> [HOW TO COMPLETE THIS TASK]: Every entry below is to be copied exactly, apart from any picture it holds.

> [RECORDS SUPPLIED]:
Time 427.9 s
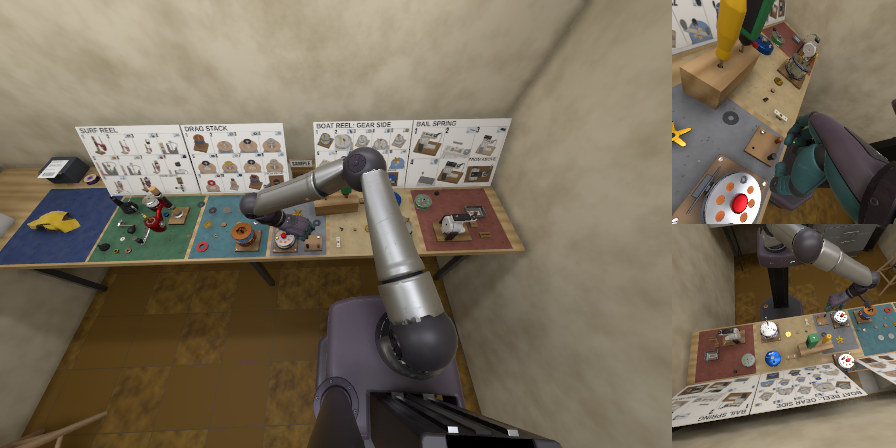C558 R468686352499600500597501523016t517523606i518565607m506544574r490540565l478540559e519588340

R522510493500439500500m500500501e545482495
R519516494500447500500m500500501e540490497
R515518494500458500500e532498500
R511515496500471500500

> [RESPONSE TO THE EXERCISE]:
Time 427.9 s
C558 R468686352499600500597501523016t517523606i518565607m506544574r490540565l478540559e519588340

R522510493500439500500m500500501e545482495
R519516494500447500500m500500501e540490497
R515518494500458500500e532498500
R511515496500471500500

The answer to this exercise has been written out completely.